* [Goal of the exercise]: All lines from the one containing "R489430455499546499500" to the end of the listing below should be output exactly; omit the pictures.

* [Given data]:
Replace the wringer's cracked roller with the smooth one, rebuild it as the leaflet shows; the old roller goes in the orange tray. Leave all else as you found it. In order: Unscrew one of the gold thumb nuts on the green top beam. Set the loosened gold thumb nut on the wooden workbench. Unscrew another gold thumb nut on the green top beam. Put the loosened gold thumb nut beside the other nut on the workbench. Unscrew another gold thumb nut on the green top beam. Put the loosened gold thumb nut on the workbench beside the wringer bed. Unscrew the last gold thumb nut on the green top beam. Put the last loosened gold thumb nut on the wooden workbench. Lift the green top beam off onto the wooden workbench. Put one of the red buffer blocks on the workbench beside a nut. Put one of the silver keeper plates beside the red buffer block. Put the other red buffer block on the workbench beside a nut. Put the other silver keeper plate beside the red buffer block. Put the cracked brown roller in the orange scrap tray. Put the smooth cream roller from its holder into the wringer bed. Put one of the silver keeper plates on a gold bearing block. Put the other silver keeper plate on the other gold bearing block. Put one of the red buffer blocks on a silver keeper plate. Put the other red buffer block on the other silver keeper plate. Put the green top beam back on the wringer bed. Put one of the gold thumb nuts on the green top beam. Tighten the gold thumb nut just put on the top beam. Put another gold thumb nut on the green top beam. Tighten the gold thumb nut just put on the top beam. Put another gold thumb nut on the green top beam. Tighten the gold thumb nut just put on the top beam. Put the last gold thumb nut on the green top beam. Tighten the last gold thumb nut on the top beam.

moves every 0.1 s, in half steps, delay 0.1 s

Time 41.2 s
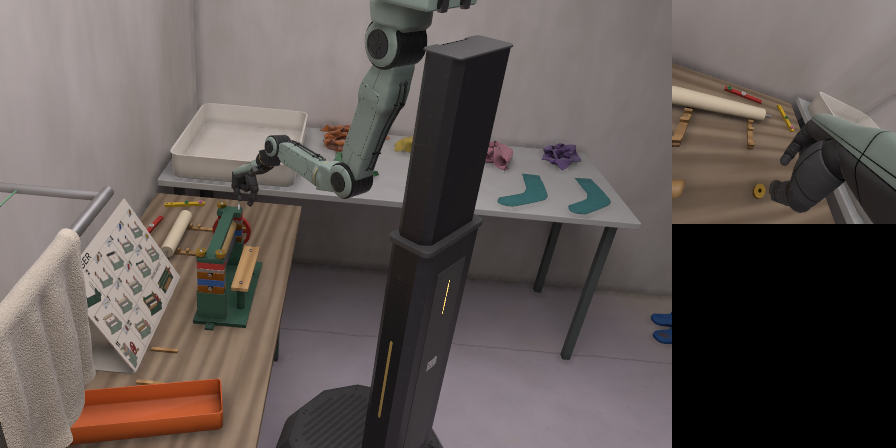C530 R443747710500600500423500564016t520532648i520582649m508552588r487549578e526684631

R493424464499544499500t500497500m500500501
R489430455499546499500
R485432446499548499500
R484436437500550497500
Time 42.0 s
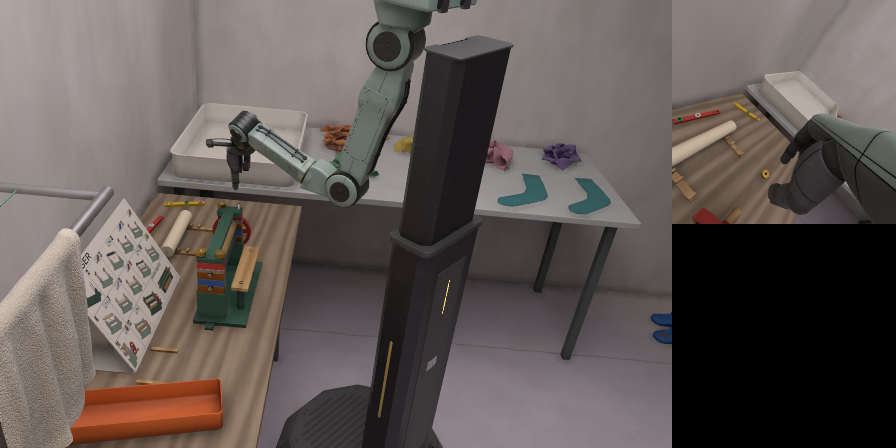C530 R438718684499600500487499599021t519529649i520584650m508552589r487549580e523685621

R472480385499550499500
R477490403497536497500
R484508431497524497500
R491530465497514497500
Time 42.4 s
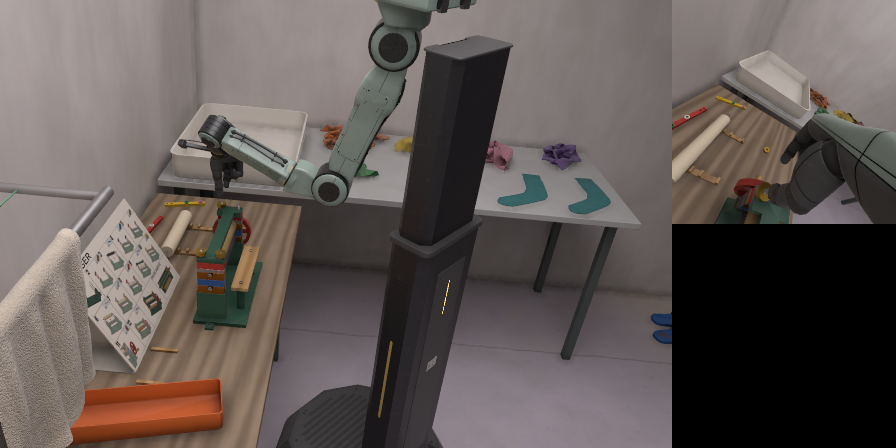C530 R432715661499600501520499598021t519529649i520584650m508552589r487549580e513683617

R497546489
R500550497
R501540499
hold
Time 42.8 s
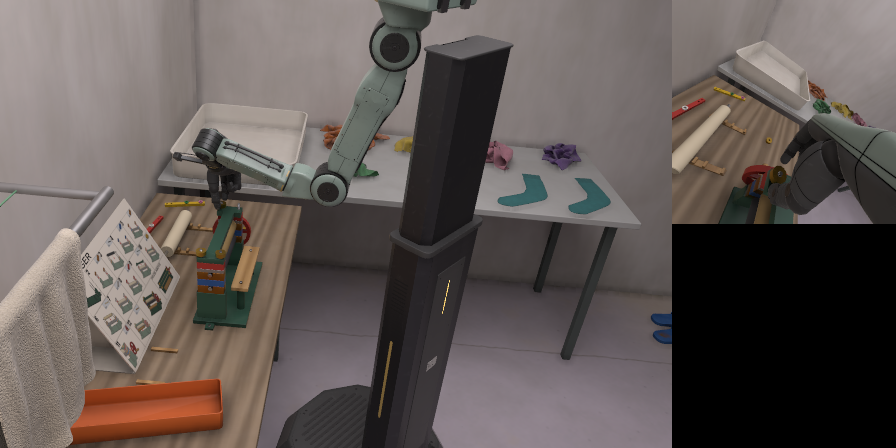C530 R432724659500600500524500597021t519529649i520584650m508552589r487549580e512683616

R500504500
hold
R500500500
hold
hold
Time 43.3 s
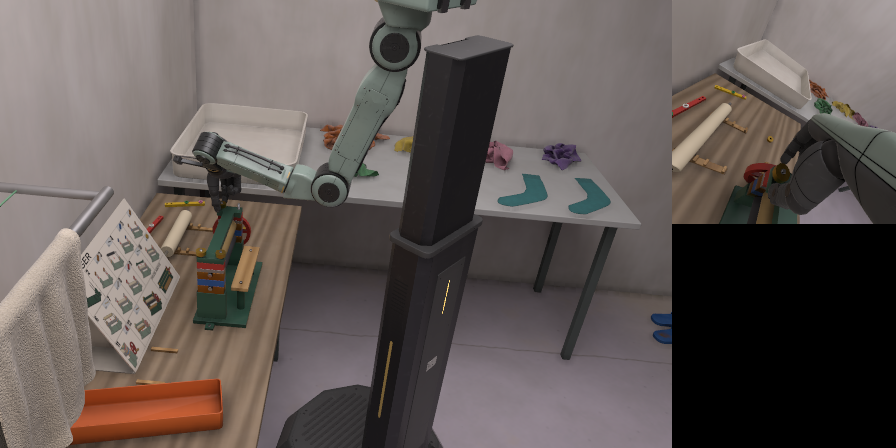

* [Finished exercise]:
R489430455499546499500
R485432446499548499500
R484436437500550497500
Time 42.0 s
C530 R438718684499600500487499599021t519529649i520584650m508552589r487549580e523685621

R472480385499550499500
R477490403497536497500
R484508431497524497500
R491530465497514497500
Time 42.4 s
C530 R432715661499600501520499598021t519529649i520584650m508552589r487549580e513683617

R497546489
R500550497
R501540499
hold
Time 42.8 s
C530 R432724659500600500524500597021t519529649i520584650m508552589r487549580e512683616

R500504500
hold
R500500500
hold
hold
Time 43.3 s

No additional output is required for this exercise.